Sammeln zwischen Kitsch und Kunst

Ausstellung vom 14. März – 30. Mai 2010

Mit den prächtigen Gegenständen aus der Kunst- und Wunderkammer gibt das Städtische Museum Schloss Rheydt in seiner Dauerausstellung Zeugnis über ein frühes Sammlungskonzept ab, das jeglicher Lebensnotwendigkeit entbehrt. Denn das Sammeln, das in der Urzeit die Existenz des Menschen sicherte, entwickelte sich spätestens seit der Renaissance zu einer institutionalisierten Tätigkeit, die zunächst auf Repräsentation, Forschung und Bewahrung, aber nicht zuletzt auch auf einen gewissen aristokratischen Unterhaltungs- und Freizeitwert ausgelegt war. Während das Sammeln im Sinne des Bewahrens und Forschens zum Wohle der Öffentlichkeit über die Jahrhunderte hinweg den Museen, Archiven und Bibliotheken vorbehalten war und bis heute noch ist, findet sich das Sammeln als Freizeitbeschäftigung und Entspannung mittlerweile hauptsächlich im privaten Bereich wieder. Im Gegensatz zu früher muss man heute nicht mehr wohlhabend sein, um sich eine Sammlung aufbauen zu können. Jeder kann sammeln. Umso unterschiedlicher und facettenreicher sind dafür die Formen und Beweggründe des Sammelns, geschweige denn die Sammelgebiete.
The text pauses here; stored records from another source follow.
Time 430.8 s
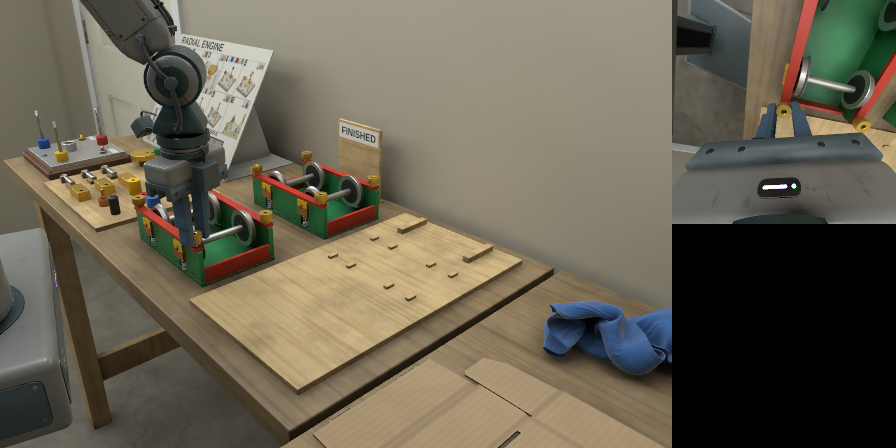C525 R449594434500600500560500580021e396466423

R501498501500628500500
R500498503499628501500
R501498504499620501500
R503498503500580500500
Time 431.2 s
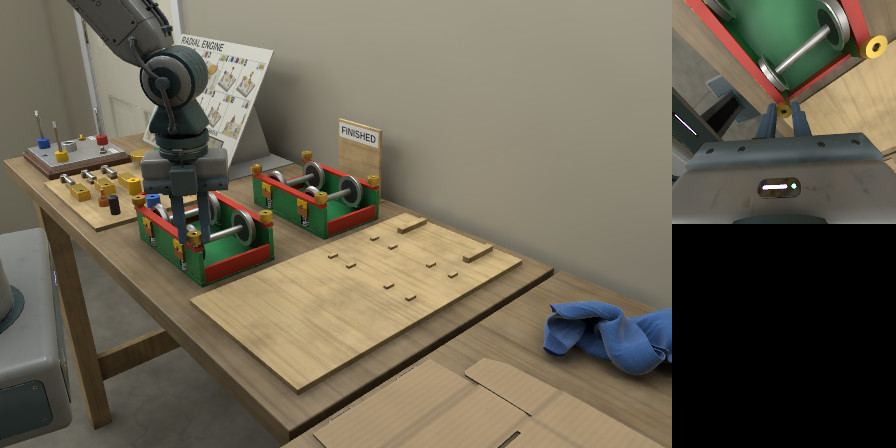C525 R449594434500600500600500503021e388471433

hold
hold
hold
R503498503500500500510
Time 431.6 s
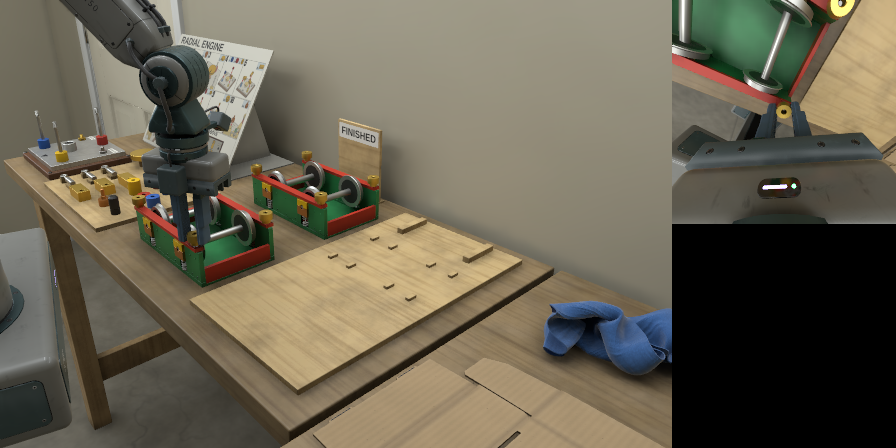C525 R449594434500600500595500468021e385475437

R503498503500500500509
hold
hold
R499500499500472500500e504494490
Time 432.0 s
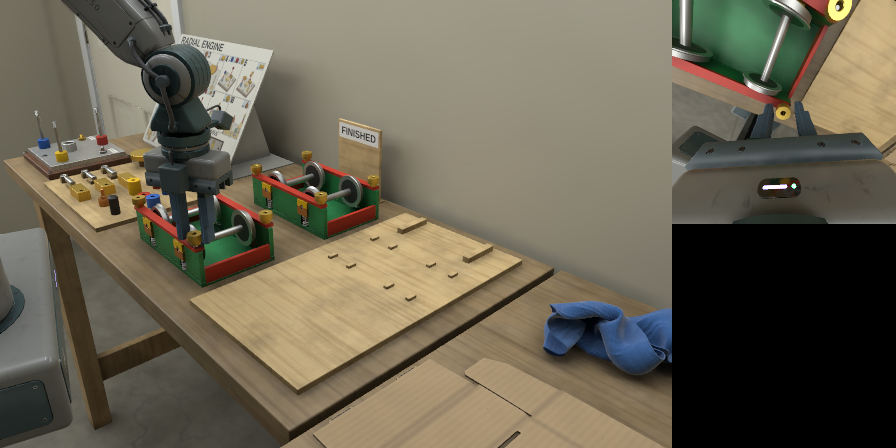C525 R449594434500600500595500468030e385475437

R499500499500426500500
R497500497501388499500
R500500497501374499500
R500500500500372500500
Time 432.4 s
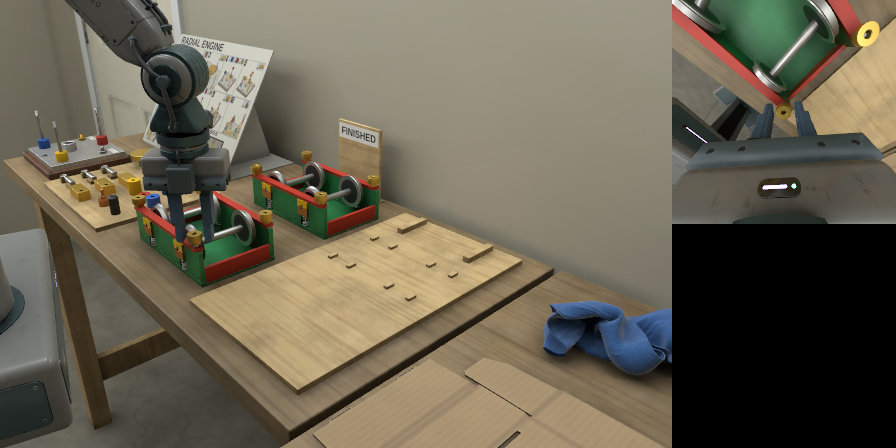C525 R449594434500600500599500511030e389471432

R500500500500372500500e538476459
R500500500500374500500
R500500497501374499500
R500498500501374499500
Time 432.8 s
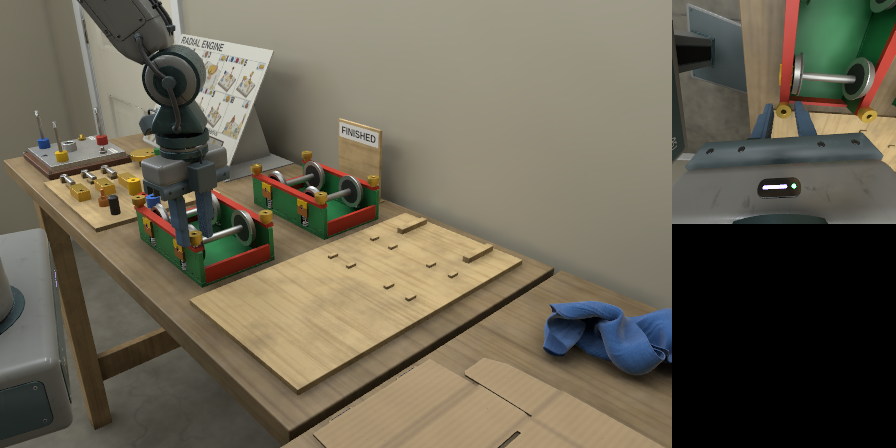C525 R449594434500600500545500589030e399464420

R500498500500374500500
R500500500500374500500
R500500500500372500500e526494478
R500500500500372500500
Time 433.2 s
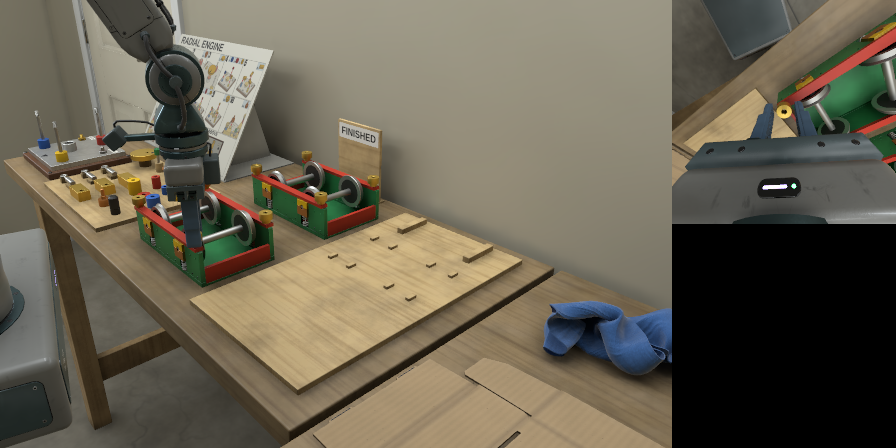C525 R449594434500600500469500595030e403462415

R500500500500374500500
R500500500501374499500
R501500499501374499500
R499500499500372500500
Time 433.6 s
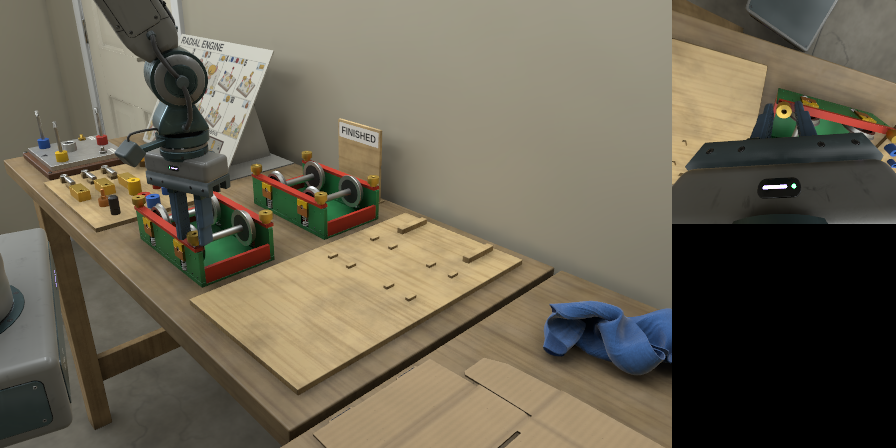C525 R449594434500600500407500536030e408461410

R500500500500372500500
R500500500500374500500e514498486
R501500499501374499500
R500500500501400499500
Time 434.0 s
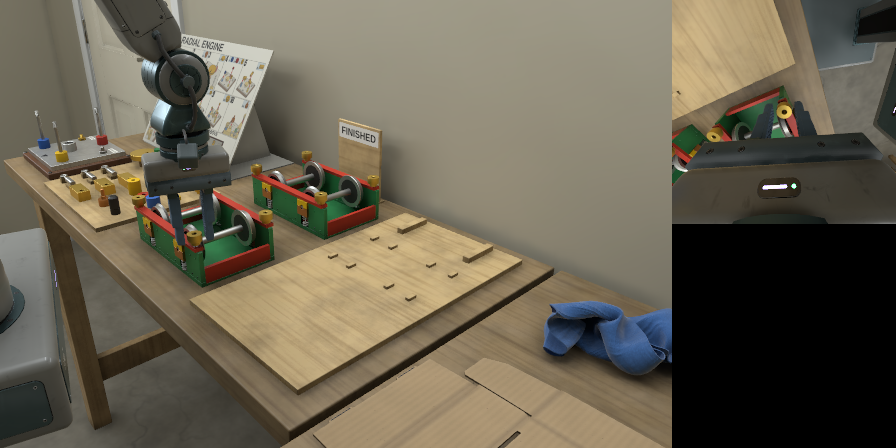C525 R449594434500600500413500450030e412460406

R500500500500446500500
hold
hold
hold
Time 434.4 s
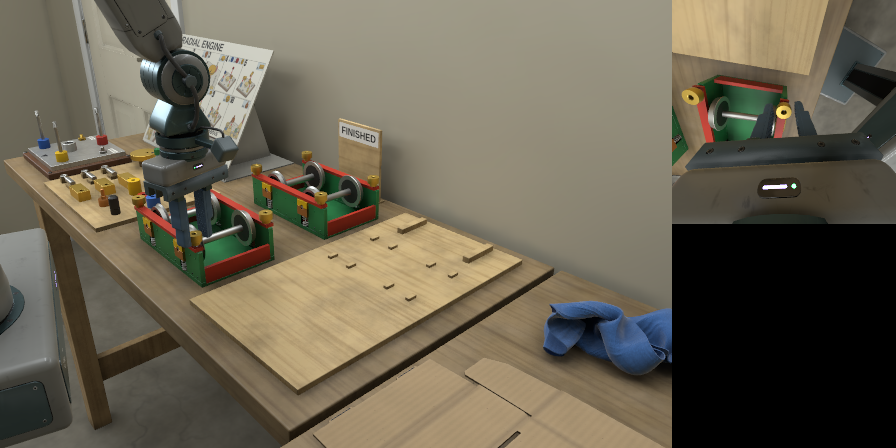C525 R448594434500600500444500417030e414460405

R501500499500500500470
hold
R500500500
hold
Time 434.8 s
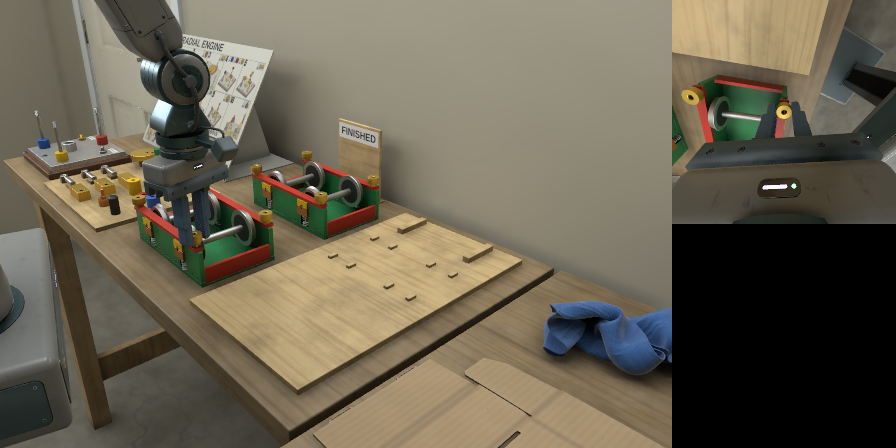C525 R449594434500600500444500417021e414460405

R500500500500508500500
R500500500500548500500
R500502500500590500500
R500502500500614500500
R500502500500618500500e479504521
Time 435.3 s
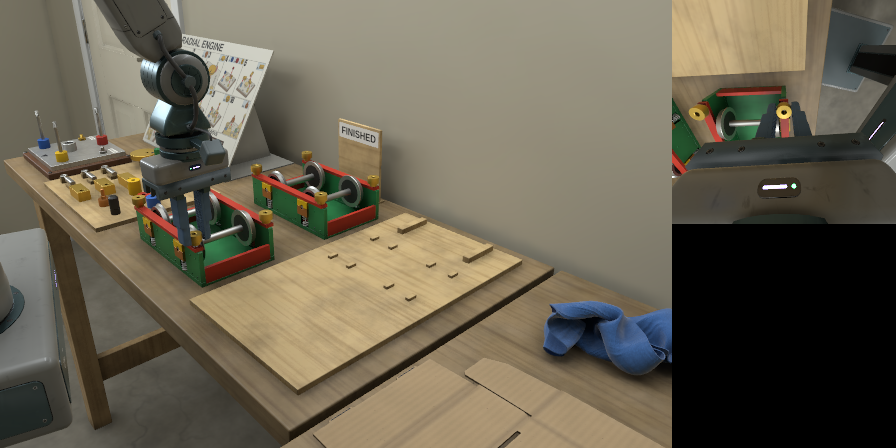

Die kleinen Kinderfiguren aus der Hand der Ordensschwester Maria Innocentia Hummel füllen ganze Wohnzimmervitrinen und erfüllen mit ihren unschuldigen und niedlichen Gesichtern das Herz ihrer Sammlerin. Ein Keller wird nicht für die Vorratshaltung, sondern für die Einrichtung einer Kinder- und Jugendbibliothek genutzt. Alles fein säuberlich dem Alphabet nach geordnet, von A wie Aab bis Z wie Zwilgmayer. Bisweilen finden sich Themengrüppchen – man kann sich einfach nicht entscheiden ob dieser Vielfalt, die die alten Schätze bieten. Der andere würde gerne thematisch sortieren, hat aber nicht genügend Platz, um die akribische Ordnung durchzusetzen, die ihm vorschwebt. Stattdessen stehen kleine Büsten des Grafen Zeppelin dicht an dicht mit 100 Jahre alten Gläsern oder Tellern, die das Konterfei desselben tragen, ein Andenkenlöffel dazwischen; für ein kleines Stehaufmännchen in Form des Grafen ist gerade noch ein Fleckchen frei. Da passiert es schon mal, dass man etwas wiederentdeckt, von dem man gar nicht mehr wusste, dass man es hatte. Dem Fußballfan könnte das wohl nicht passieren. Mit einem Griff holt er genau die Ausgabe des „Fohlen-Echos“, die Stadionzeitung des VfL Borussia Mönchengladbach, hervor, die man sehen möchte. Die Leidenschaft dieses Sammlers geht sogar so weit, dass er quasi in seinem Sammelgebiet beruflich Fuß fassen konnte – er ist mittlerweile bei seinem Lieblingsverein als Archivar angestellt.

So unterschiedlich nicht nur die Sammelgebiete, sondern auch die Menschen hinter diesen Sammlungen sind, so verschieden sind auch die Geschmäcker. Was nun Kitsch ist und was Kunst, vermag wohl niemand endgültig festzulegen. Es kommt ja eben auf den Geschmack an. Daher soll diese Frage auch jeder Ausstellungsbesucher selbst beantworten.

Gleich zu welchem Schluss ein jeder kommen wird, eines steht fest: Ob Kurioses, Kitsch oder Kunst – es gibt nichts, was es nicht gibt.